The guidance document, entitled ``Center for Biologics Evaluation and
Research; Use of Pilot Manufacturing Facilities for the Development and
Manufacture of Biological Products; Guidance,'' provides guidance by
the Center for Biologics Evaluation and Research (CBER) to
manufacturers of biological products to clarify the licensing
requirements for the use of small scale and pilot facilities for the
development and manufacture of biological products. These facilities
are sometimes collectively referred to by industry as pilot facilities.
This guidance document is intended to provide increased flexibility for
industry without diminishing public health protection.

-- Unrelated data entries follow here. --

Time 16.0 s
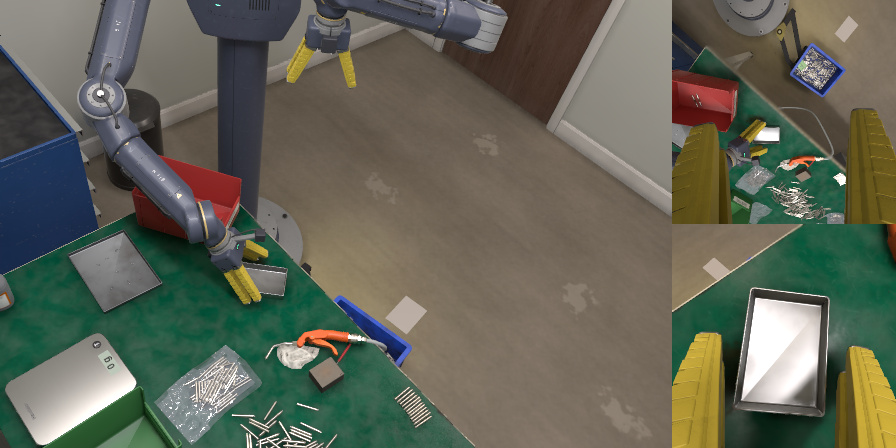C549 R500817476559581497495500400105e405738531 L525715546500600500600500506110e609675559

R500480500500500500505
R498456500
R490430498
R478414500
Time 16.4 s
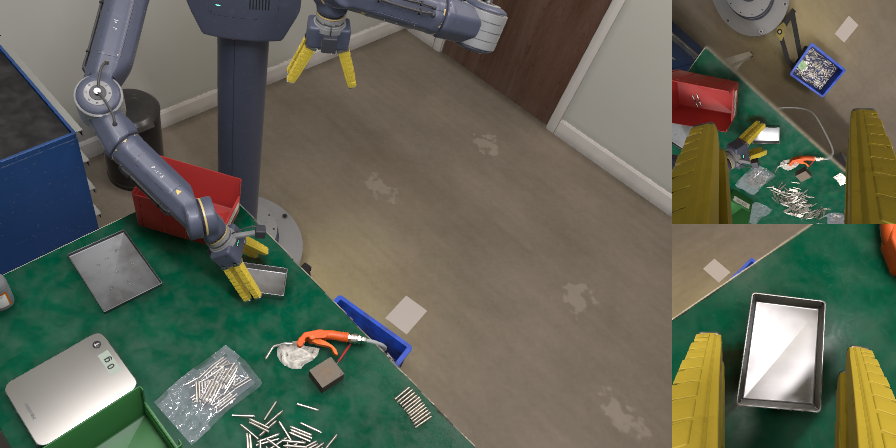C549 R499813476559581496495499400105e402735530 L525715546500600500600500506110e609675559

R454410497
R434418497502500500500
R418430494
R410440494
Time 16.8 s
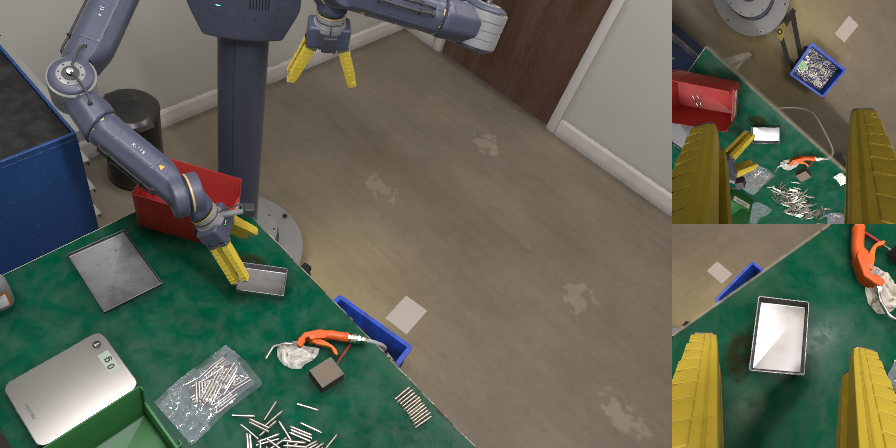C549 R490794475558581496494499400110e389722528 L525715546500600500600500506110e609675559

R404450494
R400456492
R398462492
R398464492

ADDRESSES: Submit written comments to the Dockets Management Branch
(HFA-305), Food and Drug Administration, rm. 1-23, 12420 Parklawn Dr.,
Rockville, MD 20857. Comments should be identified with the docket
number found in brackets in the heading of the document. Two copies of
all comments are to be submitted, except that individuals may submit
one copy. The comments received are available for public examination in
the Dockets Management Branch between 9 a.m. and 4 p.m., Monday through
Friday.
FOR FURTHER INFORMATION CONTACT: Jean M. Olson, Center for Biologics
Evaluation and Research (HFM-630), Food and Drug Administration, 1401
Rockville Pike, suite 400 South, Rockville, MD 20852-1448, 301-594-
3074.
SUPPLEMENTARY INFORMATION: CBER recognizes that development of
important new biological products is expensive and time consuming, and
that companies must be able to forecast and evaluate their expenditures
for this process. Constructing a new facility to manufacture a product
that has not been fully tested in clinical trials could result in a
company being unable to recover a major capital expenditure if the
product is not ultimately brought to market. CBER also recognizes that
for some companies the best financial option may be the use of a pilot
facility where a product may be manufactured at a smaller scale than
would be ultimately desired for an approved product.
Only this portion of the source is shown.